Wann ist ein Tier ein Tier, ein Mensch kein Mensch?
Eine wunderbare Symbiose: Die Befruchtung ist nur der halbe Weg zur Entwicklung des Individuums
Von Christiane Nüsslein-Volhard
Wer kann was Dummes, wer was Kluges denken, das nicht die Vorwelt schon gedacht!”
(Goethe)
Die
Debatte um die Forschung an menschlichen embryonalen Stammzellen wird in
Deutschland sehr aufgeregt geführt. Viel Aufmerksamkeit wird dabei der Frage
gewidmet, wann Menschsein beginnt. Das Leben eines Individuums beginnt mit
der Befruchtung, mit der Verschmelzung von Spermium und Ei. Daraus wird abgeleitet,
mit der Vereinigung von mütterlichem und väterlichem Genom enthielte das
befruchtete Ei das volle Programm zur Menschwerdung und daher handele es
sich bei einer befruchteten Eizelle schon im vollen Sinne um menschliches
Leben. Ganz abgesehen davon, dass ein Programm nicht gleichzusetzen ist mit
seinem Resultat, ist diese Aussage auch aus weiteren gewichtigen Gründen
nicht richtig.
Das
Programm des Embryos ist zwar vollständig, was die genetische Ausstattung
betrifft. Dieses Programm läuft aber nicht von alleine bis zur Geburt ab.
Es muss aktiviert und gesteuert werden. Dazu bedarf es zusätzlicher erheblicher
und unersetzbarer Beiträge durch den mütterlichen Organismus, in dem der
Embryo sich entwickelt. Dieser trägt Faktoren bei, die die Aktivität der
Gene während der Entwicklung steuern, sowie Nährstoffe, die Wachstum und
Differenzierung ermöglichen und anderes mehr.
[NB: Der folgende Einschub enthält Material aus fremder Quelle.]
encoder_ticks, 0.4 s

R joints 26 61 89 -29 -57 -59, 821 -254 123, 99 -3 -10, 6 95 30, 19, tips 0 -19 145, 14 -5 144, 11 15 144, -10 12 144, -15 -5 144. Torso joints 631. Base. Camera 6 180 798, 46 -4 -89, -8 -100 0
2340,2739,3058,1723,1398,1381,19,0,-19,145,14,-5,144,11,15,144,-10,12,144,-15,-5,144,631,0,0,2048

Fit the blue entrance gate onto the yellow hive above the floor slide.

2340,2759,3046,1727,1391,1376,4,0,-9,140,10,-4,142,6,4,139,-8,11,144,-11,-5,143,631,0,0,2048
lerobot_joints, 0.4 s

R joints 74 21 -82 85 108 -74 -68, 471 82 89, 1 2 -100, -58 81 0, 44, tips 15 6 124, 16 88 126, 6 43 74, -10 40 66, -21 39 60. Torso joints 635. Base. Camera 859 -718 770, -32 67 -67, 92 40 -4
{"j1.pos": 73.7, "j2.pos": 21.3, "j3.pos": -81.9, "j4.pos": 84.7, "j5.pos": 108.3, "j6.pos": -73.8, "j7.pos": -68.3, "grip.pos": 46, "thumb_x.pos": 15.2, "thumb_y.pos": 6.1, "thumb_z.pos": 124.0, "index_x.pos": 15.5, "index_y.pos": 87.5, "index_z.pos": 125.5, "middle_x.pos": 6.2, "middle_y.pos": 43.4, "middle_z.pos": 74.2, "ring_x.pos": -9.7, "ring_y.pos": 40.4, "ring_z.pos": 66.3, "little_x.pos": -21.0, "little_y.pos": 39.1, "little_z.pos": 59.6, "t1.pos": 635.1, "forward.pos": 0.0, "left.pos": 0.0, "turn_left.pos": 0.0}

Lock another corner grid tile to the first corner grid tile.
Ohne den mütterlichen Organismus
kann sich die befruchtete Eizelle nur bis zu einem Bläschen aus wenig mehr
als hundert menschlichen Zellen entwickeln, dazu reichen die Faktoren in
ihrem eigenen Zytoplasma aus, - aber nicht weiter.
Der
Vorgang lässt sich besser allgemein für Säugetiere, zu denen der Mensch ja
gehört, beschreiben: Die Tierwerdung, die Entwicklung eines Säugetiers erfordert
absolut eine intensive Symbiose des Embryos mit dem mütterlichen Organismus.
Der Vergleich mit eierlegenden Tieren erhellt das Problem. Bei diesen enthält
ein Ei, das den mütterlichen Körper, bei Hühnern zum Beispiel, kurz nach
der Befruchtung verlässt, sowohl die Eizelle mit dem genetischen Programm,
als auch alle notwendigen Materialien und Faktoren es korrekt auszuführen.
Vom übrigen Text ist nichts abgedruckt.